Crypto exchange dashboard with a central vault, Solana tokens, red alert glow, and funds moved to cold storage.

Upbit disclosed a 5.9 billion-won hit to corporate funds after a Solana-based hot-wallet exploit on November 27, 2025, while confirming full reimbursement of affected customers. The exchange reconciled the total theft at 44.5 billion won and covered 38.6 billion won from its own reserves, immediately suspending services and moving remaining assets to cold storage.

Forensic work narrowed initial estimates — which ranged up to 54 billion won — to a final loss of 44.5 billion won, concentrated in tokens on the Solana ecosystem. The stolen basket included TRUMP, BONK, JUP, SOL, USDC and LAYER, among others. Upbit halted deposits and withdrawals, transferred surviving holdings to cold storage and launched an internal security review to prevent further outflows.

A hot wallet is an online wallet connected to the internet used for active trading and withdrawals.

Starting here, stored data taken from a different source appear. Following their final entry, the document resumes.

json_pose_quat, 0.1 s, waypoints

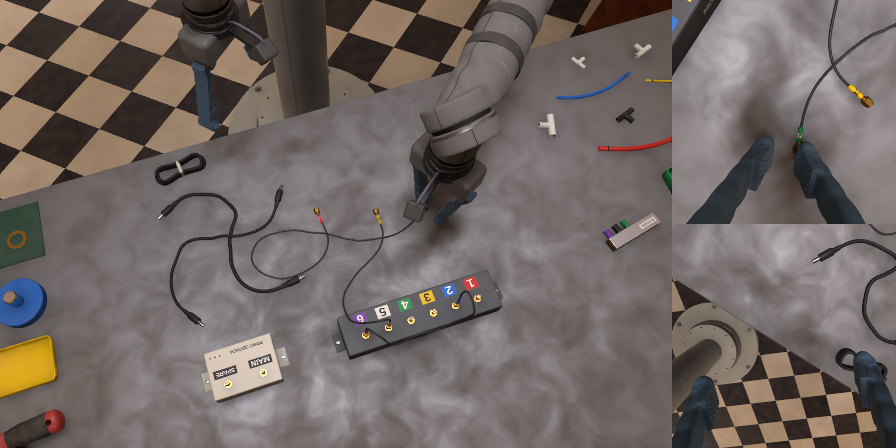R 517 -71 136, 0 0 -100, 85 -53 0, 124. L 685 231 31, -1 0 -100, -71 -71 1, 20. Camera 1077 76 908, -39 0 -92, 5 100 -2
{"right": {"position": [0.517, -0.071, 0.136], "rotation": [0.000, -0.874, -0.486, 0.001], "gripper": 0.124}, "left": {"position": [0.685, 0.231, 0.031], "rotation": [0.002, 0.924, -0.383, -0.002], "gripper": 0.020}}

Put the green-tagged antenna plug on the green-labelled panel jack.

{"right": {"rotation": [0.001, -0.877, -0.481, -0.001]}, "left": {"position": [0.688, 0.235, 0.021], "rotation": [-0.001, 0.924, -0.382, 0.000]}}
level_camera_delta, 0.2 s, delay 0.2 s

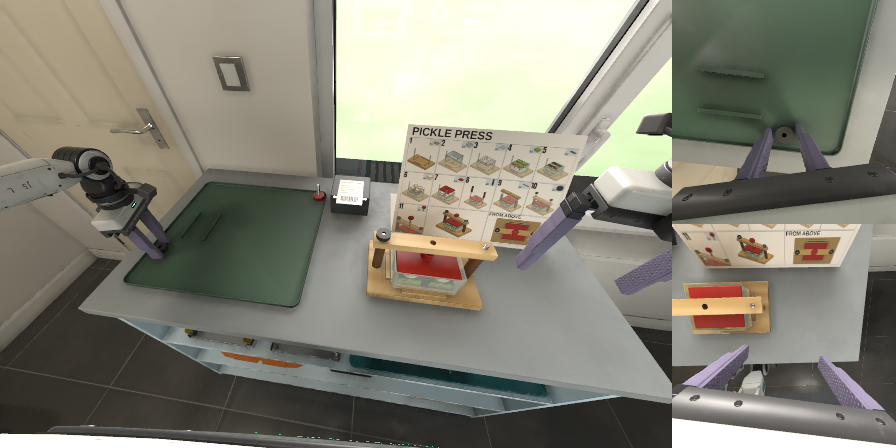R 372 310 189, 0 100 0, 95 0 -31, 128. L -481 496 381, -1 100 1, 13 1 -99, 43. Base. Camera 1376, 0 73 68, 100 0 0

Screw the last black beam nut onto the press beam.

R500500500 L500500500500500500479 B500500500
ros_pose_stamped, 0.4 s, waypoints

By absorbing 38.6 billion won to reimburse members, Upbit shielded customer funds and recorded a 5.9 billion-won impact to its corporate balance sheet; blockchain tracing also enabled the freezing of an additional 2.3 billion won, which will mitigate the net exposure. South Korean authorities have opened an investigation into the incident with attribution efforts pointing toward a state-grade actor.

Upbit breach: losses, assets affected and reimbursement

The breach coincided with high-stakes corporate activity at Upbit’s parent, Dunamu, which was finalizing a merger with Naver’s fintech arm intended to create a roughly $13.8 billion fintech group and pursue a Nasdaq listing. The timing intensified scrutiny as the company navigates enforcement actions from regulators: the Financial Intelligence Unit earlier imposed a 35.2 billion-won fine and a three-month suspension on new user deposits and withdrawals for AML and KYC shortcomings, measures Upbit is reportedly considering appealing.

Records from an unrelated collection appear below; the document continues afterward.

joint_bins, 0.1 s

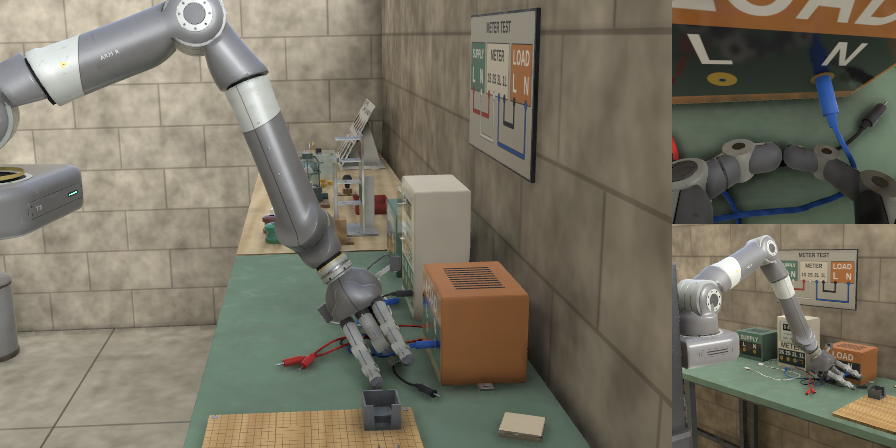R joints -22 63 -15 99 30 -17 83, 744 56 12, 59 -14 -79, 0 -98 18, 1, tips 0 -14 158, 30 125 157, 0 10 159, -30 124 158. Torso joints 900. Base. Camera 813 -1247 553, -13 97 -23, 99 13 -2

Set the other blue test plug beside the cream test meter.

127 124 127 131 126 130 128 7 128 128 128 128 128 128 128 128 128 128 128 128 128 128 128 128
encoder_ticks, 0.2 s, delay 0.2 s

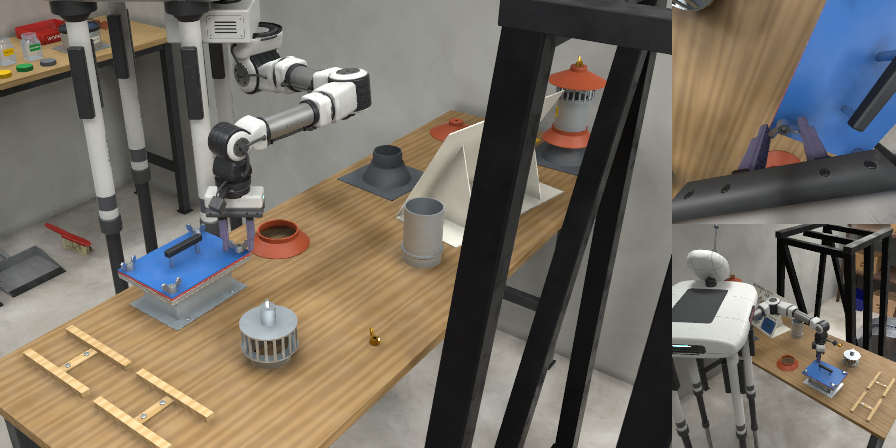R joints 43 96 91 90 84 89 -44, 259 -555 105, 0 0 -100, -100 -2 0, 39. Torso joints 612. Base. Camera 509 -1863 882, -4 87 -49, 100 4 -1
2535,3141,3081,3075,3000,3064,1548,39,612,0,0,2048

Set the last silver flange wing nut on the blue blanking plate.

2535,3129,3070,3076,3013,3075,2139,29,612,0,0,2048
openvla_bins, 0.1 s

Authorities have signalled similar enforcement could extend to other domestic exchanges, including Bithumb, Coinone, Korbit and Gopax, reinforcing Seoul’s broader push for stricter compliance in the crypto sector. The incident also echoes a prior Upbit breach on the same calendar date in November 2019, when 342,000 ETH were illicitly transferred; that earlier theft remains part of the firm’s security legacy and lingering public concern.

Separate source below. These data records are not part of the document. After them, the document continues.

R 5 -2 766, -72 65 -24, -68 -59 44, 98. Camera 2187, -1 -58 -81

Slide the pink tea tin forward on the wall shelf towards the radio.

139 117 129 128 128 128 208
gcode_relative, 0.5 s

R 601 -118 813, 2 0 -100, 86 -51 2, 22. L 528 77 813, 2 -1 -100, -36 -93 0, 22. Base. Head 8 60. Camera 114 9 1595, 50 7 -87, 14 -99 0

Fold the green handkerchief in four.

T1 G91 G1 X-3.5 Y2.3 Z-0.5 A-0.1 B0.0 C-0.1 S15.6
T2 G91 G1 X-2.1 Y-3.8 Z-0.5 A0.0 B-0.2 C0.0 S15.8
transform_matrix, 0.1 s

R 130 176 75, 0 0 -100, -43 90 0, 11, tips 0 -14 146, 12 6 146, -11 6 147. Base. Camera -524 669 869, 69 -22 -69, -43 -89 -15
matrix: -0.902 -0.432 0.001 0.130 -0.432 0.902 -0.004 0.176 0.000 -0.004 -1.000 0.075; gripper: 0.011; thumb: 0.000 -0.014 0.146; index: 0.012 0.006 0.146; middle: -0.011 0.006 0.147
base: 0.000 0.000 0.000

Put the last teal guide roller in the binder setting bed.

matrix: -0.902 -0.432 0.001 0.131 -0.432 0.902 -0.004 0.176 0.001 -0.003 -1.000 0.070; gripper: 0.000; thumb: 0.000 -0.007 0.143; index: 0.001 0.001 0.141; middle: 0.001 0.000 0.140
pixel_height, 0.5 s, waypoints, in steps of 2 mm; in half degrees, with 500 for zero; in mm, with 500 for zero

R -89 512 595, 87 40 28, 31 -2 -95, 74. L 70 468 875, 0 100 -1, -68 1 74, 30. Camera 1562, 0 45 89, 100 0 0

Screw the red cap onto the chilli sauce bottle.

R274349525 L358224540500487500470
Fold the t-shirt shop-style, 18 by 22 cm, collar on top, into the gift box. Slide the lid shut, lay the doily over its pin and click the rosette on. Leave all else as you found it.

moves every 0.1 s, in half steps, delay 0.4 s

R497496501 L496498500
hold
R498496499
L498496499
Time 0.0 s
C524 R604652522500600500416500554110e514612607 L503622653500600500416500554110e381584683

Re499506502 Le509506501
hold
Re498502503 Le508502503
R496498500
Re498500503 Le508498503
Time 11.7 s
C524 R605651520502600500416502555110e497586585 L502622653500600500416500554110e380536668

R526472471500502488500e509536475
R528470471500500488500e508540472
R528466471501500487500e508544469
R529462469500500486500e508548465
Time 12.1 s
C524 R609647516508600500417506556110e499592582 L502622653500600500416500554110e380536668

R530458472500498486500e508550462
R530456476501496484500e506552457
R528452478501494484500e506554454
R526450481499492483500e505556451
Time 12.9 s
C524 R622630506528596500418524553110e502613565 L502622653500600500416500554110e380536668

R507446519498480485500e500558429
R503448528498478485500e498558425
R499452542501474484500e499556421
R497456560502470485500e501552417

Implications for investors and compliance teams are pragmatic: the direct balance-sheet cost shows an exchange-level willingness to prioritize customer restitution, while ongoing regulatory and forensic actions illustrate heightened oversight and the operational costs of non-compliance.

Upbit’s full customer reimbursement and admission of a 5.9 billion-won corporate loss close the immediate customer-impact chapter, but the episode sharpens focus on security protocols, regulatory compliance and the outcome of ongoing investigations.